Deliberations restart on proposed amendments to the Spy Bill

The committee last met on 22 November 2012, when final amendments to the bill proposed by members were identified. Thereafter the Department of State Security and the State Law Advisors were instructed to provide comments to the committee on the suggested amendments to be considered at further meetings of the committee.

However, at the last committee meeting not all agenda points were discussed as the committee did not meet its quorum and further meetings scheduled for the remainder of 2012 were cancelled.
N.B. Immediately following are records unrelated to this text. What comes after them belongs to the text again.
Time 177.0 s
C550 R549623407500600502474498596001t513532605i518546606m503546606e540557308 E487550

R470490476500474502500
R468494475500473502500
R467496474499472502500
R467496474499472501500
It is unclear at this stage whether the necessary comments have now been provided by the Department of State Security and the State Law Advisors.

 

 

Background

The Spy Bill amends key laws governing the intelligence services in ways that threaten both personal privacy and government transparency. In its submissions to the committee, SAHA highlighted several problems:

  • The Bill allows the National Communications Centre to monitor electronic communications emanating from a foreign signal. Because many internet services (like Skype and Facebook) are hosted outside South Africa, this means that intelligence services could monitor the emails, calls, posts, and tweets of South Africans even without getting a warrant from a judge.

 

  • The Bill allows the Minister to making regulations related to intelligence services without making them available to the public. These secret regulations can involve important matters like tapping phones, reading emails, and other methods for gathering intelligence. This violates the Constitutional requirement that regulations be accessible to the public.

 

  • The Bill does not require the budgets and annual financial reports of the intelligence services to be reviewed by parliament or the public.

 

  • The Bill allows the National Intelligence Coordinating Committee (Nicoc) to work without oversight from parliament or the public. Instead, Nicoc's recommendations are only reviewed by Cabinet

 

  • The Bill allows the Auditor-General's reports about intelligence services to be kept secret. This violates the Constitutional requirement that the Auditor-General's reports be publicly available.

 

  • The Bill ignores key recommendations that were made by the 2008 Ministerial Review Commission. This Commission was tasked with making recommendations to "enhance openness in the interests of democracy without undermining security or compromising intelligence operations".

 

Taken together, these failings of the bill will allow South Africa's intelligence services to continue to operate under a veil of secrecy without being accountable for their actions or their budgets. The Bill must be reviewed to ensure that intelligence services are accountable to parliament and the public.